Пол на кухне был серо-голубой, блестящий, такой же, как лестница в доме Маземахера. Как же это он изготовил ее из П-120? Нет, это не П-120, это что-то другое. Впрочем, он говорил, что умничка – это целый класс веществ. Да это и несущественно. Пусть это будет сверхпэйперол, назовем его так. И с помощью этого сверхпэйперола немощный старик, раздираемый психозом вины и страха, избирательно навязывает окружающим во всяком случае желаемое эмоциональное состояние. Но откуда у него кассета? Откуда лестница? Не в кладовке же он их сотворил? От Сидар-Гроув до Бетлхэм-Стар километров двести. Вряд ли это случайная близость. Похоже, что Мэри-Энн ездит не только в магазины. Он, видимо, сильный человек, этот Маземахер. В Сидар-Гроув у него есть друзья. Им ничего не стоило соорудить ему желанный оборонительный пояс с добротным камуфляжем. Восемьдесят против двадцати, что это так. Но здесь-то на полу, надеюсь, не сверхпэйперол!
Левую сторону комнаты занимала огромная книжная полка. Окно во всю стену, перед ним торшер и столик. Справа на диване теснились трое молодых людей, а спиной к столику на вертящемся кресле сидела черноволосая девица с некрасивым монгольским лицом.
– Это Джон, – сказала Ширли, представляя его своим гостям. – Он устал с дороги, и не вздумайте его щипать.
Дверь во вторую комнату была открыта. Там было темно, но оттуда доносилась тихая необычная музыка.
– Джон. А что он может? – спросил один из сидящих голосом оппонента Йонни Лундвена. Это был огромный детина, занимавший половину дивана.
– Решать, – кратко ответила Ширли.
– За себя или за других? – продолжал допрос детина.
– Джус, если ты не заткнешься, я изжарю яичницу на твоей морде! – заревел из кухни Йонни Лундвен.
Сенатор принял бой.
– А разве можно делать одно без другого? – дружелюбно осведомился он.
– Папочка учил меня не встревать в чужие разговоры, – сладко сказал Джус.
– Джус, не хами! – возмутилась черная девица.
– Он был совершенно прав. Тебе нельзя этого делать, – серьезно сказала Ширли и показала цветком на черную девицу.
– Это Консепсьон Вальдес, лучшая поэтесса Америки.

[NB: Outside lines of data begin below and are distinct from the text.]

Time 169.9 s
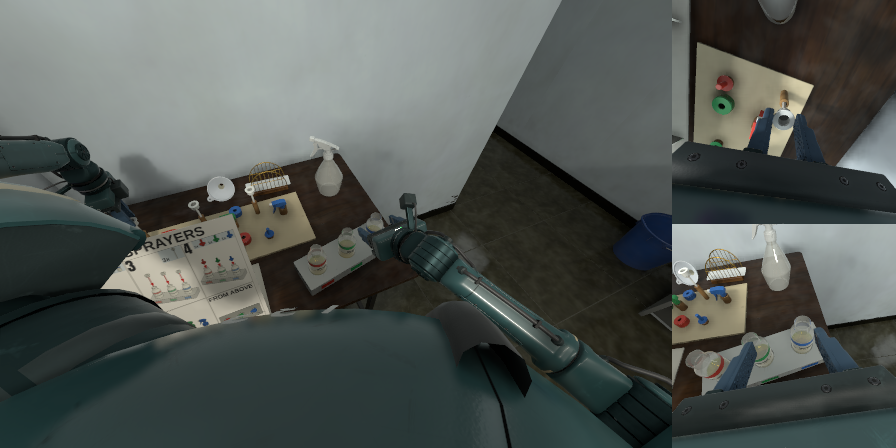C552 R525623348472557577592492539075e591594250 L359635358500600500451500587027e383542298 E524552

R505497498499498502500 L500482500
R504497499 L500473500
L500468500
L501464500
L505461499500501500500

– Коней, – кивнула девица. – Здешняя собачья кличка – Коней. Консепсьон
– так зовут меня дома. И Ширли можно. А больше никому. Ухаживать за мной невозможно, потому что я всегда знаю правду.
– Мне надоело по утрам толкаться в метро, – провозгласил Джус. – Метро
– это лучшая могила для человечества. Загнать туда все шесть миллиардов и передавить!
– Займись, – с ленивым презрением предложил его сосед.
– Это сделает Алиш, – ответил Джус. – Потому я его и люблю. Где Алиш?
– Яичница на плите, – сказал вошедший Йонни. – Вообще-то так не полагается, но…
Он стремительно подошел к Джусу и открытой ладонью ткнул его в подбородок. Джус коротко всхрапнул, откинул голову и замер, вытянув огромные подошвы чуть ли не на середину комнаты.
– Перебананил, – пояснил Йонни. – Пусть отдохнет. Горе в том, что он прав. Нас слишком много, и что-то надо с этим делать.
– Господи, спелись, – фыркнула Коней, отвернулась к столу и зашуршала книжкой.
– Пойдемте, – сказала Ширли и повела сенатора на кухню.